Differentiation syndrome, which develops in approximately 5–25% of APL patients, is a life-threatening condition triggered by a release of inflammatory cytokines and chemokines by blastic cells; these differentiate in response to ATRA and/or ATO therapy. An original article of this special issue demonstrates that atypical expression of the enzyme transglutaminase 2 (TG2) leads to the generation of inflammation, and could serve as a potential target for the prevention of differentiation syndrome [
7].
APL during pregnancy is a challenging situation, which may severely complicate the management of pregnancy, labor, and delivery. An original paper of this special issue analyzed the results of the main cases reported from the literature [
8]. Complete response rate remained high despite spontaneous and induced abortion experienced in women diagnosed during the first trimester. Gestational age did not seem to affect the outcomes in the mother, but was closely related to fetal viability. Despite a lack of teratogenic effects reported in neonates, the use of potential teratogenic agents, such as ATRA and ATO, should be done judiciously according to gestational age.
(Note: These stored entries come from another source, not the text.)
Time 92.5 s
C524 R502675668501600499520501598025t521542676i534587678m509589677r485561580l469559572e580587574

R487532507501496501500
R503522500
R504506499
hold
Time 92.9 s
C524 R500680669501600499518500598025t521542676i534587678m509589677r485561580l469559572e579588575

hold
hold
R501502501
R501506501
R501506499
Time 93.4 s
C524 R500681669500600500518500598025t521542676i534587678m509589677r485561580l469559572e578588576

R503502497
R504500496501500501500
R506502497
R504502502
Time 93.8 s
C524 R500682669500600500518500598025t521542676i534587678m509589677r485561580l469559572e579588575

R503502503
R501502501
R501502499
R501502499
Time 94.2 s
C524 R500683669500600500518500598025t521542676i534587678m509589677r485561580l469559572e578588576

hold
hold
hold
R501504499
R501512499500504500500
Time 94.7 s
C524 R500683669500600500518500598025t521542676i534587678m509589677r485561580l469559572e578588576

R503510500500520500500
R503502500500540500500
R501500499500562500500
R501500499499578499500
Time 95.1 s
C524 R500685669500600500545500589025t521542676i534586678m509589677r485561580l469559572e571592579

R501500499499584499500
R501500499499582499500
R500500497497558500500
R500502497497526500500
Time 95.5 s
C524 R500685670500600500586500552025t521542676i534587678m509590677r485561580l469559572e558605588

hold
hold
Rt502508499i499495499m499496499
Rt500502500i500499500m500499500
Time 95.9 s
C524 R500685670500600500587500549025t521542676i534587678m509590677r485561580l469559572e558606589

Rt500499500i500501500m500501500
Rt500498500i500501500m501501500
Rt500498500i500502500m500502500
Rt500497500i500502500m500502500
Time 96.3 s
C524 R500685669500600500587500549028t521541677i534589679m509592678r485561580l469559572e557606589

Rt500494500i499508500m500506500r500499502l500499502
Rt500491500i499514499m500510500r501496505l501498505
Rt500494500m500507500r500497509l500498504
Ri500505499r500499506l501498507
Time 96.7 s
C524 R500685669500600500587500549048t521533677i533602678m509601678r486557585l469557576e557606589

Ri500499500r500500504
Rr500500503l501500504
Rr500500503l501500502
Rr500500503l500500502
APL remains the best example of how targeted therapy can trigger definitive cures and have paved the way in which cancer should be treated. However, open issues still remain. This special issue of Cancers represents a collaborative and international effort that aims to develop better understanding in APL by blending articles regarding genetic, prognostic, and therapeutic approaches. The articles collectively highlight future prospects for improving again therapy and recall the constant progresses made over the last decades yielding APL status to evolve from highly fatal to highly curable.